Research and development is critical for an international corporation such as Dow, with ties to so many different industries. “We’re introducing new products all the time and improving existing ones,” Davis explained. Having someone in a strategic role who understands the basic chemistry is critical.

A PC lifer, Davis was also in the first class of girls to graduate from Penn Charter and was president of her senior class. She admitted that her career could have gone in many different directions. “I was interested in everything!” she enthused, and not only in the classroom. Davis was a three-sport athlete at PC and played two sports (field hockey and lacrosse) in college. At first she thought she might major in English. “It’s very important that scientists have good communications skills,” she observed, “especially if you want to be in a decision-making position as an academic or at a company.”

Ultimately, though, Davis turned toward chemistry, thanks in large part to Alice Davis’s class. “I think she inspired lots of people in science,” Anna Davis said of her teacher. “It’s a lot easier to pursue science in university if you have a good foundation.” Indeed, Davis is proud that she had a strong enough foundation to take physical chemistry as a Yale freshman.

Anna Davis working in the lab in graduate school.
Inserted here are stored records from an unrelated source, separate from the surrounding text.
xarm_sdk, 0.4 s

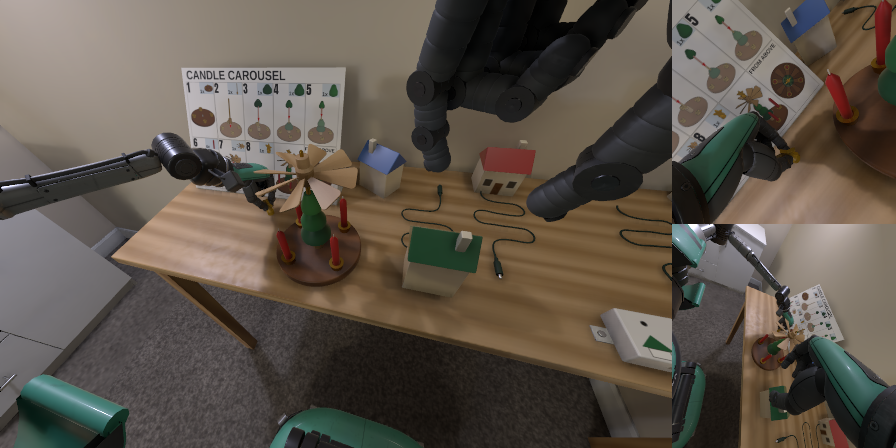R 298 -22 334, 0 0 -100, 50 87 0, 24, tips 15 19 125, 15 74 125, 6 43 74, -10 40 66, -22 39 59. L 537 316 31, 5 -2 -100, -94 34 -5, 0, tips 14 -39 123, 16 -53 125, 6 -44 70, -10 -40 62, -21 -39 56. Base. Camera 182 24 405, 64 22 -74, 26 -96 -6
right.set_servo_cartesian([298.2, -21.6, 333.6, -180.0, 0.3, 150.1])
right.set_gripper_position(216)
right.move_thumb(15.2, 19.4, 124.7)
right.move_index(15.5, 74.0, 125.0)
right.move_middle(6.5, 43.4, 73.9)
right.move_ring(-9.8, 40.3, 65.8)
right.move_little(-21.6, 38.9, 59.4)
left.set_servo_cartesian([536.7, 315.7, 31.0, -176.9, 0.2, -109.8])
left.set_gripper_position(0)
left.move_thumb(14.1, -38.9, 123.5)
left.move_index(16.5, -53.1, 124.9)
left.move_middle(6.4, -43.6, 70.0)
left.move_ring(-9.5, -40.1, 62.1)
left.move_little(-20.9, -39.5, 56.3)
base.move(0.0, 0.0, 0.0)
“I was good at it, and I could compete with people from all over the country.” Although Alice Davis Hon. 1689 must have been especially proud to see one of the first class of PC girls decide to continue studying chemistry, Anna Davis noted that her classmate Eric Ross OPC ’92 was also in that advanced freshman physical chemistry class at Yale. (Ross is now a professor of biochemistry and molecular biology at Colorado State University.) “She was an equal-opportunity inspirer.” In her current job, Davis must look at the big picture but said that she still feels connected to the basic research that goes on in the lab. “I miss being on the frontlines of discovery and innovation in the lab, but I’m still connected to it,” she said. “We wouldn’t be good at what we do if we didn’t have strong ties to the fundamentals.